= Lilly Wächter =

German politician (1899–1989)

Lilly Wächter (born as Lilli Schuster on 26 June 1899 in Karlsruhe; died 20 December 1989 in Bühl) was a German Social Democratic Party of Germany (SPD) politician and official of the Democratic Women's Federation of Germany. In 1952, she was arrested and prosecuted for sedition in Allied-occupied Germany by US forces; fined and imprisoned, but exonerated on appeal.

==Biography==

Lilly Wächter was born out of wedlock. Her mother Sophie Schuster (1878–1944) married the unskilled worker Moses Moritz Steigerwald (1870–1944) on August 1, 1907. Lilly's half-brother Feist Ferdinand (1908–1939) emerged from the marriage. Sophie, Moses Moritz and Feist Ferdinand Steigerwald died in various Nazi concentration camps because of their Jewish origins; Lilly's stepfather in Theresienstadt family camp, her mother in Auschwitz concentration camp and her half-brother in Buchenwald concentration camp.

Wächter became a member of the SPD together with her parents in 1923. As a young woman, she initially lived in Rastatt, where she was often arrested and mistreated as a "half-Jew" during the National Socialist regime.

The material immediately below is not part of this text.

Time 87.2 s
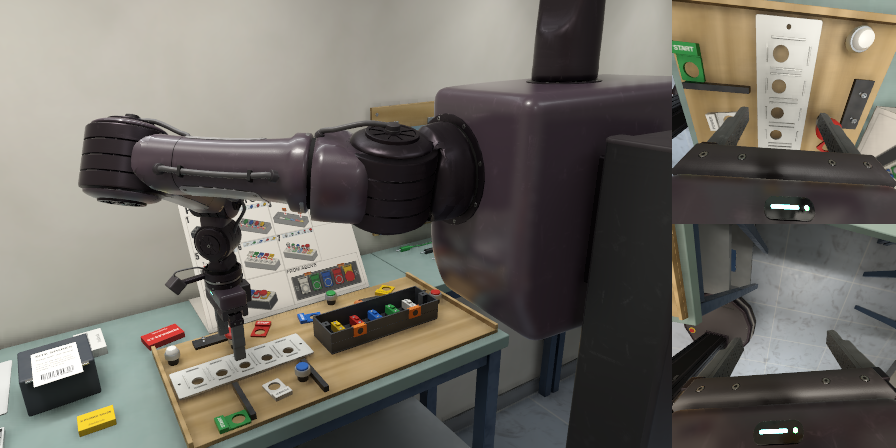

Before World War II she was employed as an office clerk, but was later drafted and worked in a factory. She was married and a housewife from 1951; her husband worked as an accountant.

After World War II Wächter joined the DFD, becoming a member of its presidium "as a courageous peace fighter" and was chairwoman of the organization from July 1953. She held this office until the DFD was banned in April 1957.

==Sedition trial==

Lilly Wächter travelled to North Korea in May 1951 as a member of a 21-person party of Women's International Democratic Federation (WIDF) activists evaluating conditions on the Korean peninsula during the Korean War. A WIDF report on their findings, We Accuse, was very highly critical of the effects of bombing by the United States Air Force, and of war crimes allegedly perpetrated by United Nations Forces.

On Wächter's return to Germany, she spoke at public meetings about WIDF's findings, including in her talks graphic descriptions of sexual violence, rape and torture which she asserted were committed by American forces. She was arrested by the Allied Control Council's authorities, who alleged she had broken Allied Control Council Law No. 14, which dealt with 'protecting the interests of the occupiers in Germany'. She was tried and convicted in the US Court of the Allied High Commission, fined and imprisoned. An appeal was held in 1952, which quashed her conviction. The thrust of the prosecution's case was that language used by Wächter amounted to seditious utterances likely to affect the 'minds and emotions of those in the audience who were uneducated and subject to emotional disturbances.' Wächter's defence centered around the notion of the truth of her descriptions. The prosecution took the view that 'the truth is not a defense, at common law, to a charge of seditious utterances'. The defence argued that sedition required incitement to act, and that Wächter's words were better framed as criminal libel, to which under British and US law, truth was a defence.